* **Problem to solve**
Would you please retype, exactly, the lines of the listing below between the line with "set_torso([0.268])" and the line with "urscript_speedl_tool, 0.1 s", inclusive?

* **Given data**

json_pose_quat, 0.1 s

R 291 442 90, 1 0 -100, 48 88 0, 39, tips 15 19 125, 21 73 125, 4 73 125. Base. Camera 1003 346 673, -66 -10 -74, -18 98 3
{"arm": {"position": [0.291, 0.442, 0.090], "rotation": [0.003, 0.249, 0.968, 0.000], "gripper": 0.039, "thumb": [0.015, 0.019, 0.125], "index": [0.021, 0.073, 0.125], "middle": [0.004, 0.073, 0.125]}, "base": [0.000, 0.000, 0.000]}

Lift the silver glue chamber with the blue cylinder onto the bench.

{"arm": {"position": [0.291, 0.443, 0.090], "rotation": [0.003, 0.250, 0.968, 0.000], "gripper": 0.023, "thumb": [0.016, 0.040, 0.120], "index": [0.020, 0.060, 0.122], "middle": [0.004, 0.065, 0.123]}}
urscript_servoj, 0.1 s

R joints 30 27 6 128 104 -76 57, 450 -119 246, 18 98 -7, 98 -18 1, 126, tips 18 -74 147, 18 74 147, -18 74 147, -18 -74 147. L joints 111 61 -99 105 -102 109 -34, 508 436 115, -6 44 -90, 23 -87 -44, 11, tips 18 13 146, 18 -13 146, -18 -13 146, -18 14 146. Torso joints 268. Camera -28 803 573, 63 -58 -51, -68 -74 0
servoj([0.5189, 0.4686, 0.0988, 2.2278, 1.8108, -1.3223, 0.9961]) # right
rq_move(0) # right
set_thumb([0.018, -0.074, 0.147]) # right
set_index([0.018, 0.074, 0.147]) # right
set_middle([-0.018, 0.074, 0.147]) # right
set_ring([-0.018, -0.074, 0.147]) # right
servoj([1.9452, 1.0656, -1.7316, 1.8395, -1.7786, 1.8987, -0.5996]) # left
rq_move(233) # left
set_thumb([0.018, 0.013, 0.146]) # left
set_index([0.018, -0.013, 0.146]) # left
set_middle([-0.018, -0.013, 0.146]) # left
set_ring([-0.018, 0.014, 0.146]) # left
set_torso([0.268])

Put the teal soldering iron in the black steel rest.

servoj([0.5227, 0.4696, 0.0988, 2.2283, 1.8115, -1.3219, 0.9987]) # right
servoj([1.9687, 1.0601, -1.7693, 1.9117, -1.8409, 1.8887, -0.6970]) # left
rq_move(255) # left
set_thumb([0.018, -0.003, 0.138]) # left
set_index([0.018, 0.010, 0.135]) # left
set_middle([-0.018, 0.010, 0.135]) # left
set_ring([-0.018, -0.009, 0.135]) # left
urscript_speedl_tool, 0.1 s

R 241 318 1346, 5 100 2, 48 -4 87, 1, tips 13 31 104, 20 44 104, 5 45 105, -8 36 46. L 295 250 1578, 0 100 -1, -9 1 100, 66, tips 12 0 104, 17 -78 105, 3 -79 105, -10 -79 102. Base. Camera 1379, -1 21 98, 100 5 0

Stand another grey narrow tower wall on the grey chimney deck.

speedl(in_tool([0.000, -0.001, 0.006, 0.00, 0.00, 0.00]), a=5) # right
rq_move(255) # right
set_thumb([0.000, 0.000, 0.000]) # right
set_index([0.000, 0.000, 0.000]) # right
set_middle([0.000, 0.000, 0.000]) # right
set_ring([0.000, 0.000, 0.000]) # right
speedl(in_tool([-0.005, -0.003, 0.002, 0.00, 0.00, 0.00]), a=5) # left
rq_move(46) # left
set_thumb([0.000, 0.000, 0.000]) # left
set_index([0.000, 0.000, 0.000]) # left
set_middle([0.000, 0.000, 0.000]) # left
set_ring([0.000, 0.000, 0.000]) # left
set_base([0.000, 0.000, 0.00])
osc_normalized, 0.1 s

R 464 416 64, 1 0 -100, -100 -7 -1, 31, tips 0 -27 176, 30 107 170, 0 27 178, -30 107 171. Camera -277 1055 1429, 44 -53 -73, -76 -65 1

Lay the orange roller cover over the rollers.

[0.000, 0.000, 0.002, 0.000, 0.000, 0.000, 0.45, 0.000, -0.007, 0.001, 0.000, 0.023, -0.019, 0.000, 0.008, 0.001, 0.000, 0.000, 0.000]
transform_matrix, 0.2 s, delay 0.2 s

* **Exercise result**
set_torso([0.268])

Put the teal soldering iron in the black steel rest.

servoj([0.5227, 0.4696, 0.0988, 2.2283, 1.8115, -1.3219, 0.9987]) # right
servoj([1.9687, 1.0601, -1.7693, 1.9117, -1.8409, 1.8887, -0.6970]) # left
rq_move(255) # left
set_thumb([0.018, -0.003, 0.138]) # left
set_index([0.018, 0.010, 0.135]) # left
set_middle([-0.018, 0.010, 0.135]) # left
set_ring([-0.018, -0.009, 0.135]) # left
urscript_speedl_tool, 0.1 s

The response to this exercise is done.